Section 3.12 Entire Agreement. This Agreement and the Merger Agreement are intended by the parties as a final expression of their agreement and intended to be a complete and exclusive statement of the agreement and understanding of the parties hereto in respect of the subject matter contained herein or therein. There are no restrictions, promises, warranties or undertakings, other than those set forth or referred to herein or therein with respect to the rights granted by the Company set forth herein or therein. This Agreement and the Merger Agreement supersede all prior agreements and understandings between the parties with respect to such subject matter.
Section 3.13 Term; Amendment. This Agreement shall automatically terminate and be of no further force and effect on the date on which there are no Registrable Securities; provided that the provisions of Sections 2.9, 2.10, 2.11, 2.12 and 2.13 shall survive any termination of this Agreement. This Agreement may be amended only by means of a written amendment signed by the Company and the Holders of a majority of the then outstanding Registrable Securities; provided, however, that no such amendment shall materially and adversely affect the rights of any Holder hereunder without the consent of such Holder.

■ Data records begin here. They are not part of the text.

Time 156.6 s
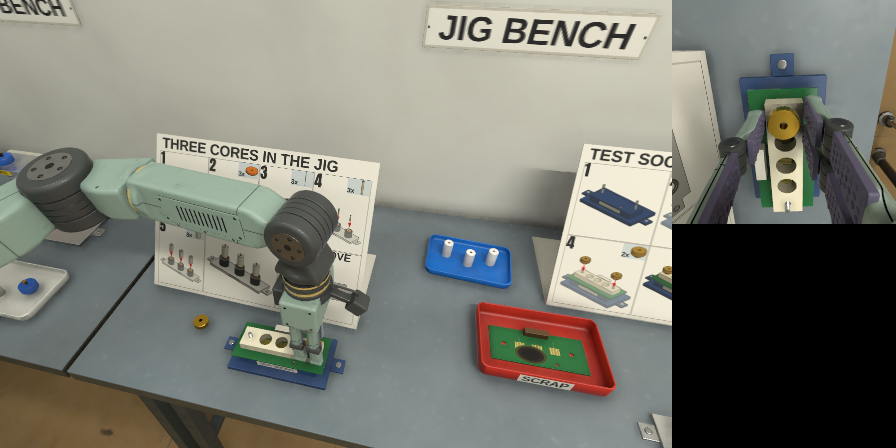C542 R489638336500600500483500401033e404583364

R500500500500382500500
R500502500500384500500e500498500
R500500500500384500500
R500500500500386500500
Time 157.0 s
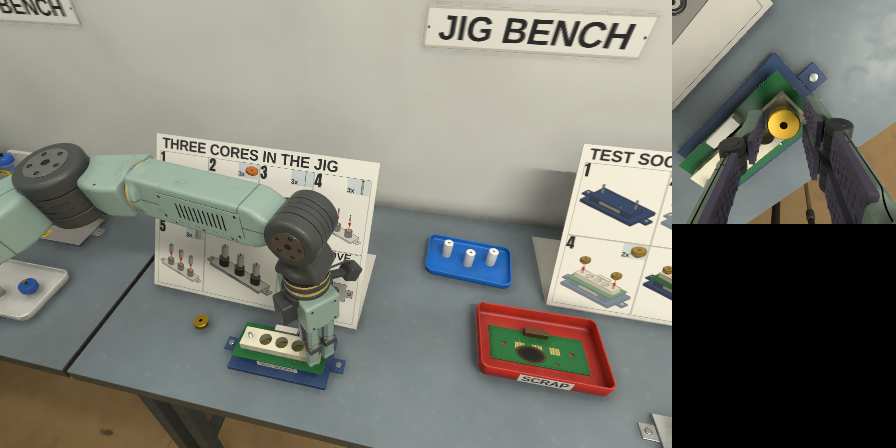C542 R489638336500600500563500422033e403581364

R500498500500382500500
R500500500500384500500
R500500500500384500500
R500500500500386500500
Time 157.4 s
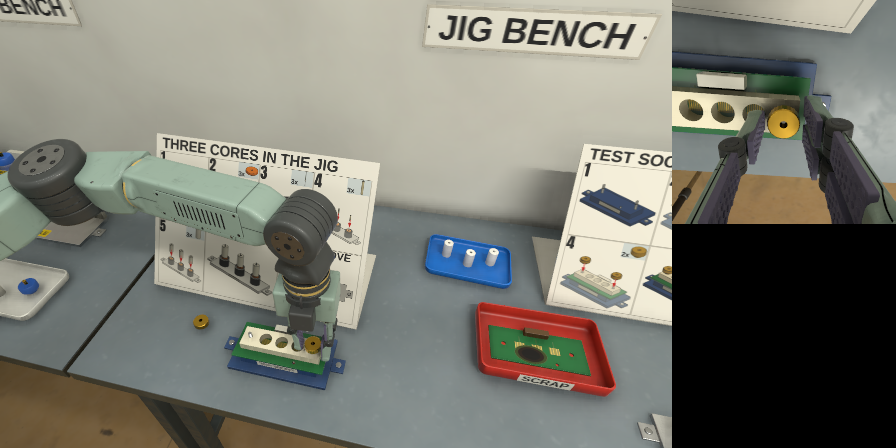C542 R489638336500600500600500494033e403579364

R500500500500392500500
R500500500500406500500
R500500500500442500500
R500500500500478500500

Section 3.14 No Presumption. In the event any claim is made by a party relating to any conflict, omission, or ambiguity in this Agreement, no presumption or burden of proof or persuasion shall be implied by virtue of the fact that this Agreement was prepared by or at the request of a particular party or its counsel.
Section 3.15 Obligations Limited to Parties to Agreement. Each of the parties hereto covenants, agrees and acknowledges that no Person other than the Company, the Shareholders and their respective permitted assignees shall have any obligation hereunder and that, notwithstanding that one or more of the Company and the Shareholders may be a corporation, partnership or limited liability company, no recourse under this Agreement or under any documents or instruments delivered in connection herewith or therewith shall be available against any former, current or future director, officer, employee, agent, general or limited partner, manager, member, shareholder or Affiliate of any of the Company, the Shareholders or their respective permitted assignees, or any former, current or future director, officer, employee, agent, general or limited partner, manager, member, shareholder or Affiliate of any of the foregoing, whether by the enforcement of any assessment or by any legal or equitable proceeding, or by virtue of any applicable law, it being expressly agreed and acknowledged that no personal liability whatsoever shall attach to, be imposed on or otherwise by incurred by any former, current or future director, officer, employee, agent, general or limited partner, manager, member, shareholder or Affiliate of any of the Company, the Shareholders or any of their respective assignees, or any former, current or future director, officer, employee, agent, general or limited partner, manager, member, shareholder or Affiliate of any of the foregoing, as such, for any obligations of the Company, the Shareholders or their respective permitted assignees under this Agreement or any documents or instruments delivered in connection herewith or therewith or for any claim based on, in respect of or by reason of such obligation or its creation, except in each case for any assignee of the Shareholders hereunder.